The Urban Institute recently investigated how the housing market has changed 50 years after the Fair Housing Act was passed in 1968. As with the recent review of the Kerner Report, the Urban Institute found that things have not changed much.
"We’ve made important progress since 1968, but we can’t claim to have vanquished housing discrimination or reversed its pernicious effects." – @maturner #FHAct50 https://t.co/nA06JvGOEi— Urban Institute (@urbaninstitute) April 3, 2018
“Until 1968, landlords could legally refuse to rent to African Americans and other people of color, and homeowners and real estate agents could refuse to show or sell them homes,” wrote Margery Austin Turner in the Institute's report. “Banks could deny mortgage loans based on a homebuyer’s race or a neighborhood’s racial mix. And white communities could pass zoning and land-use restrictions designed to keep people of color out. The federal Fair Housing Act declared these practices illegal, protecting people from discrimination when they are renting or buying a home or applying for a mortgage loan.”
Following the passing of the Fair Housing Act, African American homeownership rose to almost 50 percent … until the dawn of the new millennium.
“From 2000 to 2015, that gain was more than erased as forces within and beyond the housing market aligned to reduce the black homeownership rate to 41.2 percent,” stated Urban Institute researchers.
In 2015, white homeownership rates were about 64 percent. However, in 2015, black homeownership rates unfortunately mirrored the ones back in 1968.
The blatant discrimination may not be present, but discrimination is still prominent, with subtle racism helping to depress black homeownership rates. A 2012 HUD report on housing discrimination found that people of color are not notified of as many available homes and apartments as their white counterparts, are, for instance.
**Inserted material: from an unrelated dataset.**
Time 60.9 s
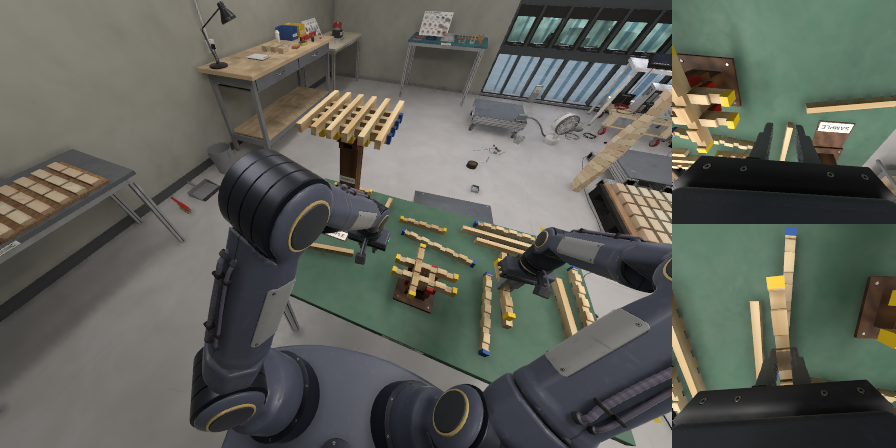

Neighborhood segregation is also a significant factor in these numbers.
"A typical white person lives in a neighborhood that is 75 percent white and 8 percent African American, while a typical African American person lives in a neighborhood that is only 35 percent white and 45 percent African American," reads a report from the US Partnership on Mobility from Poverty.
Going forward, the Urban Institute stresses the importance of making fair housing a priority for the federal government. The courts have already put such pressure on HUD Secretary Ben Carson.